3. Gözlemci (Müşahit) Bakış Açısı:Anlatıcı; gördüklerini, tanık olduklarını aktarır. Hikâye kahraman- larının aklından geçenleri bilmez. Anlatıcının anlatımı gördükleriyle sınırlıdır. Nesnel bir tutum sergilenir. Bu bakış açısında anlatıcı üçüncü kişidir.
Bir metinde birden fazla anlatıcı ve bakış açısı bulunabilir, anlatıcının değişmesine göre bakış açısı da değişebilir.
Teması, konusu ve çatışma unsurları ile hikâye; yazıldığı dönemin siyasi, ekonomik, kültürel özelliklerini yansıtır. Tema, hikâyedeki temel duygu veya düşüncedir, soyut ve geneldir: sevgi, dostluk vb. Konu, hikâyedeki duygu veya düşüncenin somut bir duruma bağlı olarak ele alındığı olgudur, temayı sınırlandırır:
Türkiye’de aile bağları vb. Karşılaşma, olay çevresinde gelişen edebî metinlerde çatışmaları, olay halkalarını veya yeni durumları oluşturacak şekilde kahramanların yüz yüze gelmeleridir. Çatışma, hikâyede karşıt duygu, düşünce ve isteklerin; kişilik özelliklerinin bir arada sergilenmesi ile ortaya çıkan durumdur. Olayların dayandığı asıl ögedir, merak duygusunu canlı tutar: hayal-gerçek çatışması vb.
Hikâye Türleri
Hikâyeler genel olarak olay hikâyesi ve durum hikâyesi olmak üzere ikiye ayrılır:
Olay Hikâyesi:
Hikâyedeki olayın serim, düğüm ve çözüm bölümlerine uygun olarak mantıksal bir sıralamayla sonuca bağlandığı hikâye türüdür.
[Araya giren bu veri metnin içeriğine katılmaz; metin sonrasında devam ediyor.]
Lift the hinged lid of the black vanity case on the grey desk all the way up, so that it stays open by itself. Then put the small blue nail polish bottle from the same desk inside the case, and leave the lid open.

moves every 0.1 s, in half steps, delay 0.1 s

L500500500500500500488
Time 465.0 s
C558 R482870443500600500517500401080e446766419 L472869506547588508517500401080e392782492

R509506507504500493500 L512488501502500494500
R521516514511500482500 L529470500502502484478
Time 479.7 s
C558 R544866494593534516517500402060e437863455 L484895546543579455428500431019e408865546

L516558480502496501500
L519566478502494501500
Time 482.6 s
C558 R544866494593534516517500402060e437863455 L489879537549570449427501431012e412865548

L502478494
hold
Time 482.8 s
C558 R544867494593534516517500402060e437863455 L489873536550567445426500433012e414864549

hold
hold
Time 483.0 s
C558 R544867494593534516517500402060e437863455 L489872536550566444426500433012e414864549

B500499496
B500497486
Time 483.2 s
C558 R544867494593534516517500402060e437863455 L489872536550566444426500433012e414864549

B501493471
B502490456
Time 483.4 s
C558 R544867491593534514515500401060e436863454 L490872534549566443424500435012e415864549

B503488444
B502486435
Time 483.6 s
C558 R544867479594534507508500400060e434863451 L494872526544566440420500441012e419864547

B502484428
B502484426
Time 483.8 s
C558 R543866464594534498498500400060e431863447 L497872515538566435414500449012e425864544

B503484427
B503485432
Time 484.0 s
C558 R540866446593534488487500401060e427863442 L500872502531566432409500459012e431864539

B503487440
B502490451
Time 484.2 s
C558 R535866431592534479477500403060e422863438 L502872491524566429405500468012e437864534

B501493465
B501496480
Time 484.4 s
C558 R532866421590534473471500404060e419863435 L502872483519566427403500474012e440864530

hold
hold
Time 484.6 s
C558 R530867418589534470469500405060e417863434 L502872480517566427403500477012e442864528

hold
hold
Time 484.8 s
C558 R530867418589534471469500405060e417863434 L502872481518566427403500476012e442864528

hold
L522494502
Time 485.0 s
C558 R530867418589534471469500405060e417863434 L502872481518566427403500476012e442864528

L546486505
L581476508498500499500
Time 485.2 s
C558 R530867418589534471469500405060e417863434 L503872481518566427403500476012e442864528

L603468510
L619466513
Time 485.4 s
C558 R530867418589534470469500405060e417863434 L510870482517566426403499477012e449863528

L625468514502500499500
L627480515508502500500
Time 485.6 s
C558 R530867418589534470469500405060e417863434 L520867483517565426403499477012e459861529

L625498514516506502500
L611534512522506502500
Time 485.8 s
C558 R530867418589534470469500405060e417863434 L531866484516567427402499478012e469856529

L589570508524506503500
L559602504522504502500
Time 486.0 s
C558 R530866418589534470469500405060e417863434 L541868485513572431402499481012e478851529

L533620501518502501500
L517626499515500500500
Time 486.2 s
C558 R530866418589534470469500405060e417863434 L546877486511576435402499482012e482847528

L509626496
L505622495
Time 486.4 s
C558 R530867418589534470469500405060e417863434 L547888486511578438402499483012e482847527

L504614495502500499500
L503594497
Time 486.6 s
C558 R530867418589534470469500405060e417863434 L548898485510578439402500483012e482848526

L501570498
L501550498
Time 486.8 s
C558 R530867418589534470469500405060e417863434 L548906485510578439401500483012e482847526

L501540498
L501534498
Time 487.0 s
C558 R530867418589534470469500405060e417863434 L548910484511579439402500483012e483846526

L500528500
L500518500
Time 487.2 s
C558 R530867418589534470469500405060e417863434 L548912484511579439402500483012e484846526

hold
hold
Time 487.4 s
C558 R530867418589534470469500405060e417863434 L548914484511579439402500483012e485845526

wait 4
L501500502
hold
Bu tarz hikâyenin temeli bir olay anlatımına dayanır.
Olay hikâyesinde kahramanların ve çevrenin tasvirine önem verilir, okuyucuda merak ve heyecan duygusu uyandırılır.
Fransız yazar Guy de Maupassant (Giy dö Mopasan) tarafından geliştirilen bu hikâye türüne Maupassant tarzı hikâye de denir.
Olay hikâyesinin Türk edebiyatındaki başlıca temsilcileri Ömer Seyfettin, Refik Halid Karay ve Reşat Nuri Güntekin’dir.
Durum Hikâyesi:
Olaylardan çok, günlük yaşamın bir kesitini ele alıp anlatan hikâye türüdür.
Durum hikâyesinde ruhsal çözümlemelere ağırlık verilir, olay ikinci planda kalır.
Bu tarz hikâyede serim, düğüm, çözüm bulunmaz; okuyucunun merak duygusuna seslenilmez.
Rus yazar Anton Çehov tarafından geliştirilen bu hikâye türüne Çehov tarzı hikâye de denir. Durum hikâyesinin Türk edebiyatın- daki başlıca temsilcileri Memduh Şevket Esendal ve Sait Faik Abasıyanık’tır.